Imagine a payments service that calls an upstream fraud-detection API. The fraud API starts returning errors. Without a circuit breaker, every payment request waits the full HTTP timeout (say, 10 seconds) before failing. With 200 RPS hitting your payments service, you rapidly exhaust your thread pool, connection pool, and memory. The payments service itself goes down — not because of its own bug, but because of a cascade from a dependency.

The circuit breaker stops this cascade. After a configurable number of failures, it "opens" the circuit and immediately rejects new requests to the failing dependency — no waiting, no thread exhaustion. After a cooldown period, it allows a probe request through. If that succeeds, it "closes" again.

The three states:

  • Closed: Everything works. Calls flow through normally. Failures are counted.
  • Open: Too many failures. Calls are short-circuited immediately with an error (or fallback). No real requests are made to the failing service.
  • Half-Open: After the reset timeout, one test request is allowed. Success closes the circuit; failure re-opens it.

Installing Opossum

npm install opossum
# Optional but recommended: Prometheus metrics
npm install opossum-prometheus prom-client
Enter fullscreen mode Exit fullscreen mode

Opossum is maintained by the Node.js Foundation's ecosystem and has been in production at Red Hat and IBM for years. It has zero mandatory dependencies and works with any function that returns a Promise.


Your First Circuit Breaker

The simplest case: wrap an HTTP call.

import CircuitBreaker from 'opossum';
import axios from 'axios';

async function callFraudAPI(transactionId) {
  const response = await axios.get(
    `https://fraud-api.internal/check/${transactionId}`,
    { timeout: 3000 }
  );
  return response.data;
}

const breaker = new CircuitBreaker(callFraudAPI, {
  timeout: 3000,          // If the function takes longer, it's a failure
  errorThresholdPercentage: 50,  // Open after 50% of requests fail
  resetTimeout: 30000,    // Try again after 30 seconds in open state
  volumeThreshold: 5,     // Minimum requests before % threshold applies
});

// Usage is identical to calling the function directly
try {
  const result = await breaker.fire('txn-abc-123');
  console.log('Fraud check passed:', result);
} catch (err) {
  // Could be a real error OR a circuit-open rejection
  if (breaker.opened) {
    console.error('Circuit open — fraud API is down');
  } else {
    console.error('Fraud check failed:', err.message);
  }
}
Enter fullscreen mode Exit fullscreen mode

breaker.fire() is a drop-in for callFraudAPI(). It accepts the same arguments, returns the same promise, and throws the same errors — plus the additional circuit-open error when the breaker trips. Your callers don't need to know about the circuit breaker at all.


Configuration Deep Dive

Opossum's defaults are conservative.
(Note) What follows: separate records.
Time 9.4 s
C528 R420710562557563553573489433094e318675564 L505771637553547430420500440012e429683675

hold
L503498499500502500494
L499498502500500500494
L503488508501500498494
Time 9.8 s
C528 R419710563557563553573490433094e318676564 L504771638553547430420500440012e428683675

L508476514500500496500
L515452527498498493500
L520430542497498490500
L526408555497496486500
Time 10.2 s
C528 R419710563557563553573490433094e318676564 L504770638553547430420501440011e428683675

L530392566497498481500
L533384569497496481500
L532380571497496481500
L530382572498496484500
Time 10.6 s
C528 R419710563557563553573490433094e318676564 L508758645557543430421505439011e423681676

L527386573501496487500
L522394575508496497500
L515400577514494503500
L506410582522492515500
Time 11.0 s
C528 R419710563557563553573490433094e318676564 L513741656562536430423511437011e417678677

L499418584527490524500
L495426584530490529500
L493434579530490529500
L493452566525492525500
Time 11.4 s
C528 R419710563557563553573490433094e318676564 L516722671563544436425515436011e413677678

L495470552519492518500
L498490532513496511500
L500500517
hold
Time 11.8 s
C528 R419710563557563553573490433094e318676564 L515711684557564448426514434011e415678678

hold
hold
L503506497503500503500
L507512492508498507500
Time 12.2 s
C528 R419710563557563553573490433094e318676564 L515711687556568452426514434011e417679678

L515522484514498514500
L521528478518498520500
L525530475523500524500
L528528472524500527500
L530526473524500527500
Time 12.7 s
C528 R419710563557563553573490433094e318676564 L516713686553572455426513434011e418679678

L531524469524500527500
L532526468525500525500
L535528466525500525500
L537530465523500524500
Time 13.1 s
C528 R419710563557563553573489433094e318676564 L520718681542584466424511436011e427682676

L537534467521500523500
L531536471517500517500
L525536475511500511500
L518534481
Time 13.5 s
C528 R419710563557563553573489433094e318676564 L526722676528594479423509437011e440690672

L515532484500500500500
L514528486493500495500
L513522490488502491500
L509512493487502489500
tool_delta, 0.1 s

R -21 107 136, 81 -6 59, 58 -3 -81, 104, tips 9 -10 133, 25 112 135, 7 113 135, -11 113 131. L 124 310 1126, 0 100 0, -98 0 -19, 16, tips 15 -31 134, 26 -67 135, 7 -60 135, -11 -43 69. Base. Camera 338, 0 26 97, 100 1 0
Real systems need tuning:

const breaker = new CircuitBreaker(callFraudAPI, {
  // How long to wait for the protected function (ms)
  timeout: 3000,

  // % of failures in the rolling window to open the circuit
  errorThresholdPercentage: 50,

  // Minimum number of requests in the window before % applies
  // Prevents a single failure from opening a fresh circuit
  volumeThreshold: 10,

  // How long to stay open before trying half-open (ms)
  resetTimeout: 30000,

  // Rolling window size (ms) — how far back failures are counted
  rollingCountTimeout: 10000,

  // Number of buckets in the rolling window
  // (rollingCountTimeout / rollingCountBuckets = bucket duration)
  rollingCountBuckets: 10,

  // Errors that should NOT count as failures
  // Useful for 4xx errors that aren't the dependency's fault
  isFailure: (err) => {
    // Don't trip the breaker on client errors
    if (err.response?.status < 500) return false;
    return true;
  },
});
Enter fullscreen mode Exit fullscreen mode

The isFailure hook is underused and critically important. A 404 from your fraud API probably means the transaction ID is invalid — that's not a service failure. A 503 is. Without isFailure, a flood of bad client requests can trip your circuit breaker and make healthy services appear broken.


Fallback Strategies

An open circuit breaker should degrade gracefully, not just throw errors at your users. Opossum's .fallback() method registers a function that runs whenever the circuit is open or the primary function fails:

// Strategy 1: Return a safe default
breaker.fallback(() => ({ approved: true, confidence: 0, cached: true }));

// Strategy 2: Read from cache
breaker.fallback(async (transactionId) => {
  const cached = await redis.get(`fraud:${transactionId}`);
  if (cached) return JSON.parse(cached);
  // If no cache, fail-open (allow the transaction)
  return { approved: true, confidence: 0, source: 'fallback' };
});

// Strategy 3: Try an alternative endpoint
const backupBreaker = new CircuitBreaker(callBackupFraudAPI, { timeout: 2000 });
breaker.fallback((transactionId) => backupBreaker.fire(transactionId));
Enter fullscreen mode Exit fullscreen mode

The fallback receives the same arguments as the original function. Strategy 3 — chaining circuit breakers — is powerful but dangerous: if your backup is also unhealthy, you've just added latency. Use it only when the backup is independently reliable (different provider, different region).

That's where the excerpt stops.